GNOME Bugzilla – Bug 653768
inline HTML subtitle parser plugin
Last modified: 2011-07-10 19:31:48 UTC
Hello, I have written a small subtitle parser plugin, that converts inline html in plain/text subtitles to pango markup. The plugin is automatically plugged by the subtitleoverlay element so it works out of the box. Commit 74e0c05ff7d2270494d should be reverted in gst-plugins-good if the htmlparse plugin makes it in gstreamer. I have attached a patch against gst-plugins-bad git head. Thanks
Created attachment 191052 [details] [review] htmlparse patch against gst-plugins-bad git head
text/plain is not the appropriate type for HTML subtitles.
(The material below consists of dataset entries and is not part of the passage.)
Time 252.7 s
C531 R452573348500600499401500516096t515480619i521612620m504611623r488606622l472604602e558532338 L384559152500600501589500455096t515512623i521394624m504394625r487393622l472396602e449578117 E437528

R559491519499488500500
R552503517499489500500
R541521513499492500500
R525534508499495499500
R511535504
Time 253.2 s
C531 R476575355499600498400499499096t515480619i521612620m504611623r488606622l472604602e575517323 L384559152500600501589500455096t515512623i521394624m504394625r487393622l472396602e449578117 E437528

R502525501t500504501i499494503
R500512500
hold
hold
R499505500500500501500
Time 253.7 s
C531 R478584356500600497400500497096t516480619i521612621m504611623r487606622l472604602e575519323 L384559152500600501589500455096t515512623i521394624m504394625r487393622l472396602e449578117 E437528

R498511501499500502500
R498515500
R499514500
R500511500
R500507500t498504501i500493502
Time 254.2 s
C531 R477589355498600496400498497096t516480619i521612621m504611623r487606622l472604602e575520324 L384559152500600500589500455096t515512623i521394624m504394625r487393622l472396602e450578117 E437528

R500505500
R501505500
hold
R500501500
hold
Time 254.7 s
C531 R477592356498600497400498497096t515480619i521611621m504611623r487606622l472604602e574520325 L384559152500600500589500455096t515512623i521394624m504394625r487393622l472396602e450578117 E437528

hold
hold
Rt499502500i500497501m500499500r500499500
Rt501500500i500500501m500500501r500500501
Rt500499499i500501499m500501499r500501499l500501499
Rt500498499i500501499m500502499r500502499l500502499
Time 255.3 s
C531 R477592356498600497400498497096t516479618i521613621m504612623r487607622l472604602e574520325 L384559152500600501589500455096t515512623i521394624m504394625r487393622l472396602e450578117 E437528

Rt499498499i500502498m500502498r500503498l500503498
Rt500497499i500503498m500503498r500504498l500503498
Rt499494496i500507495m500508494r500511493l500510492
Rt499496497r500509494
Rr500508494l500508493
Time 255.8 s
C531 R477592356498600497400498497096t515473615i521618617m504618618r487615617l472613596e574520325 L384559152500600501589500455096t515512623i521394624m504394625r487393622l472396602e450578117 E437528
Also, htmlparse is not the best name for this element. It does not parse HTML.
I'm using text/plain because there is no metadata in the input stream specifying that the subtitles contains tags. There is no spec for tags in plain text subtitles. We could parse the subtitles in the demuxers to detect a tag and change the mimetype but I don't think it is necessary. Since there is no spec for this kind of subtitles and the tags are taken from the html spec, I'm not sure what other name could be used.
You can invent a new caps format, e.g. "subtitle/html". This should also go together with a typefinder in gst-plugins-base/gst/typefind but as this seems to be plain HTML this will be hard to distinguish from non-subtitle HTML... Where are subtitles like this used?
This element was useful with subtitles embedded in MKV files, and I just found out they are actually in the SubRip format, the text/plain format is the output of matroskademux. SubRip format can have the following tags: <b> <i> <u> <s> <font color="#xxxxxx"> The subparse element handles <b>, <i>, <u> and <s>. The matroskademux element handles <b>, <i>, <u>, <s> and <span> tags since 74e0c05ff7d2270494d. So my plugin is actually not needed, only font color support is missing in these elements. Sorry for my lack of research, I am closing the issue.